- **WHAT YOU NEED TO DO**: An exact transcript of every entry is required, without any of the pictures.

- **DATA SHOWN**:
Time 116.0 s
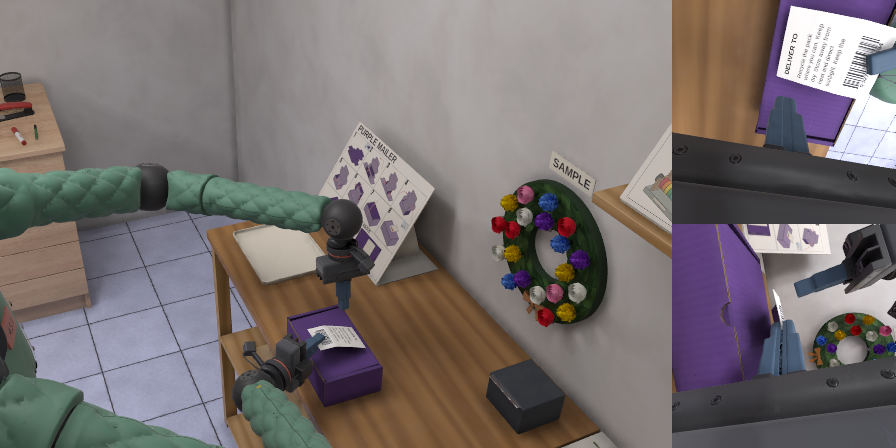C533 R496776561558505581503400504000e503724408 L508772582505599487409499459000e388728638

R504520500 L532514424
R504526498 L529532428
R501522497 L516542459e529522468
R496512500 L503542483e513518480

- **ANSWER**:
Time 116.0 s
C533 R496776561558505581503400504000e503724408 L508772582505599487409499459000e388728638

R504520500 L532514424
R504526498 L529532428
R501522497 L516542459e529522468
R496512500 L503542483e513518480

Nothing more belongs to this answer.